I watched as a family of three gibbons was captured by us one by one in an agricultural field, which had been a lush forest, just a few days ago. The gibbons were forced down the trees by local tribes men selected for the operation and were caught using baskets as soon they jumped on the ground. They were then sedated and examined by vets to ensure minimal stress and ensure their health status.Looking at them up close was an experience which in a beautiful way reinforced my feeling of oneness with nature. As the female lay unconscious, I closely observed her hands, so similar to human hands, her delicate eyes closed, shutting out the world and all its injustice. We are like brothers and sister born from the earth and will return to the earth one day. How can we accept the wrongs done to her and her small family and their beautiful home in the forest? Surely it stirs something deep within you, which may give me hope for our future.
The juvenile male regained consciousness first while him mother and father were still groggy with drugs. He vocalized his anger and fear equally at me through the cage bars. Early the next morning, we took the three cages up a small hill in the Kamlang sanctuary and released the gibbons, who almost instantly disappeared in the thick jungle.

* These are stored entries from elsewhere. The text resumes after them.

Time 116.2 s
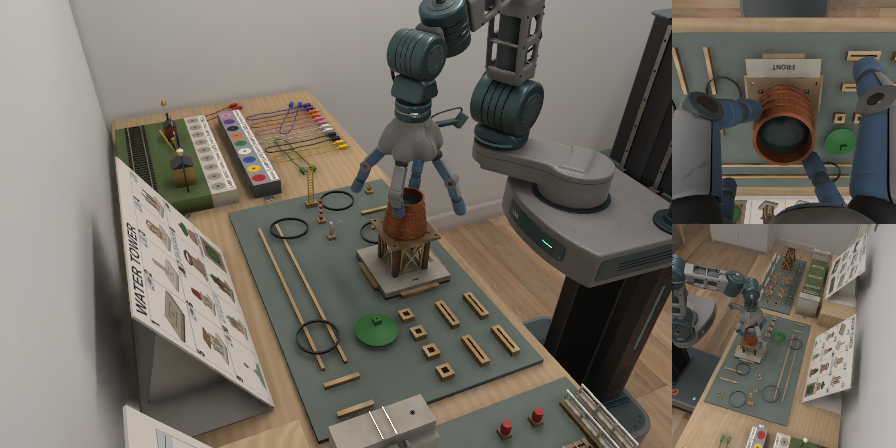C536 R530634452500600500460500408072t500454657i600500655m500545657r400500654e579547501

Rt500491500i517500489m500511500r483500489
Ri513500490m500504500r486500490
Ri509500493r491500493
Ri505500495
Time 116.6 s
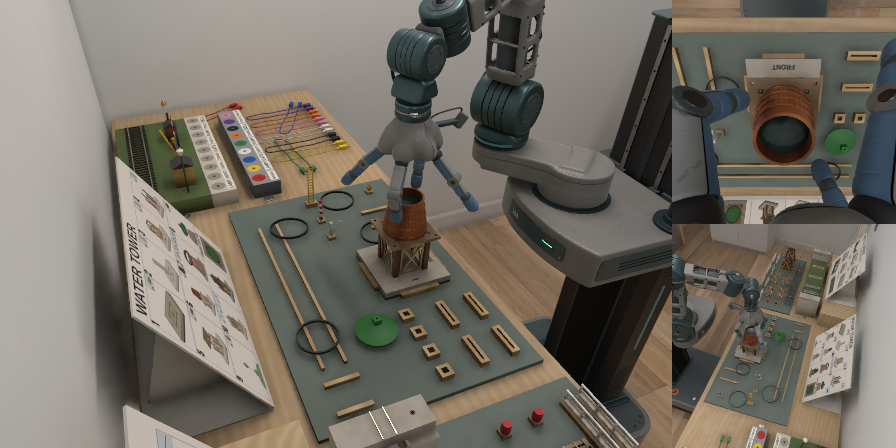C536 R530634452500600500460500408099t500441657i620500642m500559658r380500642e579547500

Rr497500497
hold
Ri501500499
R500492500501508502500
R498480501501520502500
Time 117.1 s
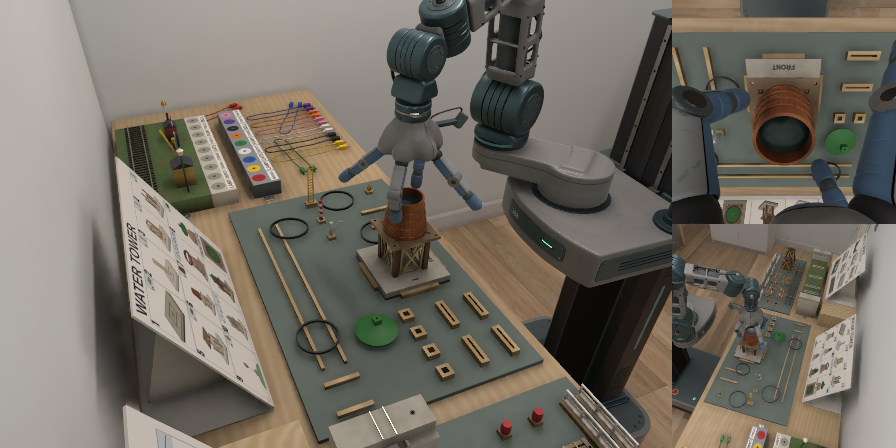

I remember this and see them as refugees, thrown out of their homes, threatened by act of violence against them and then rehabilitated in “safer for now” locations. Perhaps we live in fantasy, imagining that these animals will be there forever and the sounds of their calls will bring the jungles alive every morning. This reminds me of a story I had read, of the inventor and radio pioneer, Guglielmo Marconi, who once imagined he could listen back through time. In his 60s, having suffered a number of heart attacks, he dreamed “of a device that would let him hear lost sounds, let him tap into these eternal frequencies.  Marconi became convinced that sound never dies. He imagined how wonderful it would be to hear Mozarts first symphony played for the first time, the sound of your lover telling you they love you for the first time, hear your first child’s first cry after being born. Hear everything, ever said, forever.

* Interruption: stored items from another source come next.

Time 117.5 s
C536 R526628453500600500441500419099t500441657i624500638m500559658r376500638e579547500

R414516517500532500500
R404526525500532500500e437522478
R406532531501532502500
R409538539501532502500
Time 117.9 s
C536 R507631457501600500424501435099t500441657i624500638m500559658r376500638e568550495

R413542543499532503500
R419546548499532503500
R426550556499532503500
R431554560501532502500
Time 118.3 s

But this ofcourse was a futile dream and the sounds we hear are lost forever in the fabric of space and time. Such seems to be the fate of these gibbons too, with our expanding apathy, their calls echoing through the forest will one day haunt us forever,never to be heard again.
Guglielmo Marconi

1 thought on “Brother Ape”

  1. John F. Yuhas

    I have known Radhika Bhagat for several years and admire the work she does and the passion she has for what she does. I noticed she tried to get enough signatures for a Green Agenda in New Delhi, much like Alexandria Ocasio Cortez is trying to do in the US with her Green New Deal. I also admire her trying to weave spiritual awareness and enlightenment with our science. I am a landscape architect, botanist, land planner, environmental expert, author, and believe we are all linked in one universal consciousness. I wonder if Radhika, or anyone who will read this note, has read a remarkable book called “The Third Chimpanzee” by Jared Diamond? I so highly recommend it. About how humans are more closely related to other animals (very close in DNA to Chimps!) than we think, and how we are not necessarily superior than they in any way! If I can be of any help promoting what you do, let me know!